For the first time last night, I was praying that I would not have this baby last night. I know it is shocking for someone that is 40 weeks pregnant. I have to say that it had to be the most stressful night for me. My poor little girl came down with her asthmatic cough. Out of nowhere she starts coughing and there is no predictability about it at all. She has no symptoms beforehand and it really sucks when it happens because there is no rest for her. She was weezing and coughing all day and through the night.
Now I have been through this millions of times with her. I know what to do when it comes on. But each and every time, the worry of not knowing if I should take her into the E.R. never seems to leave me. Of course it always seems worse at night because she had been coughing every second from the early evening on. As she has gotten older, her coughing fits are getting harder to fix. They freak me out.

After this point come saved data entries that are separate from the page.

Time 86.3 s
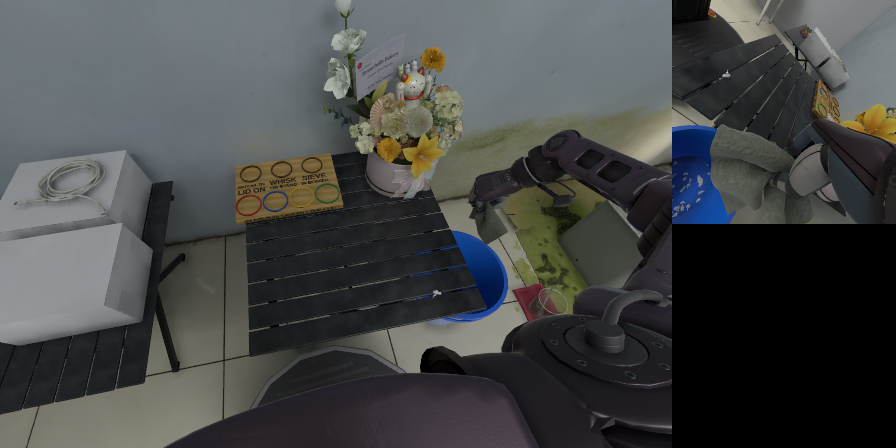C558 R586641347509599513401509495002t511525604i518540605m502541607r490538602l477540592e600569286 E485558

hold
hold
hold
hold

Well, with all this going on, I had a huge dilemma. I was having pretty serious contractions. My plight was do I take my little girl to the E.R. and then go to Labor and Delivery. What do I do? I think the stress of the situation made my contractions more powerful, but the fear of leaving my daughter with some stranger of non family kept me home. I cried tears of frustration and prayed to Heavenly Father that Julianna would be able to get just a little sleep and that I would not have this baby tonight so I can be close to her if she needs me. Well, Heavenly Father answered my prayers. My mom came up in case I did go into labor that she would be here and frankly to my little one is just as good as mom. I am grateful for that because that solved alot of my stress and I was able to go to sleep and so was Julianna. She got much more rest than I thought she would and I got some rest if the big day happened in the next 12 hours. I did contract most of the night but I have had too many close calls that I was not willing to go into the hospital without knowing for sure that I would be actually having this baby. It was a huge relief and I feel much better knowing that I was here if my little girl needed me.
I did murmer last night. I am glad that Heavenly Father saw fit to bless me still. Thank you, thank you and thank you. Now, can I have this baby now?
6 comments:
So glad your prayers were answered! I'll now pray along with you that you'll have your baby!

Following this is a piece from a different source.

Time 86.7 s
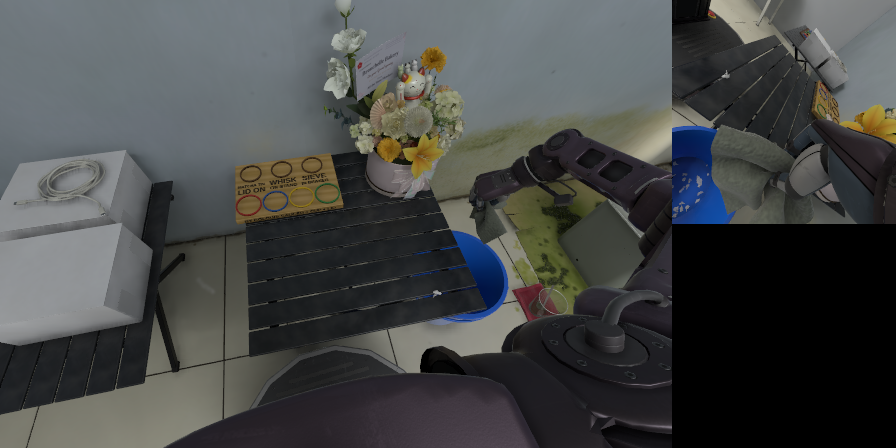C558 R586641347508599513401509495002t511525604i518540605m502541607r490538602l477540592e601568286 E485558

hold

A nightmare for sure! I know we haved talked about this before- how El has some of the similar coughing episodes- our Doc put him on a low dose of Singulair to see if that helps. We are crossing our fingers- those midnight runs to the ER are the pits. We have our fingers crossed for you and Jul too.
I wonder if she is going to come on her due date? Glad your mom is with you, hopefully she can stay till the baby comes!
Come out, baby! Come out, come out wherever you are!!!
wow Kim, what a night!!! I'm glad your prayers were answered. Just think, you'll be holding a precious little girl in your arms soon! Hang in there sister. Love you tons!
Did you go to the Doctor's yet and will they induce you? Keep hanging in there!!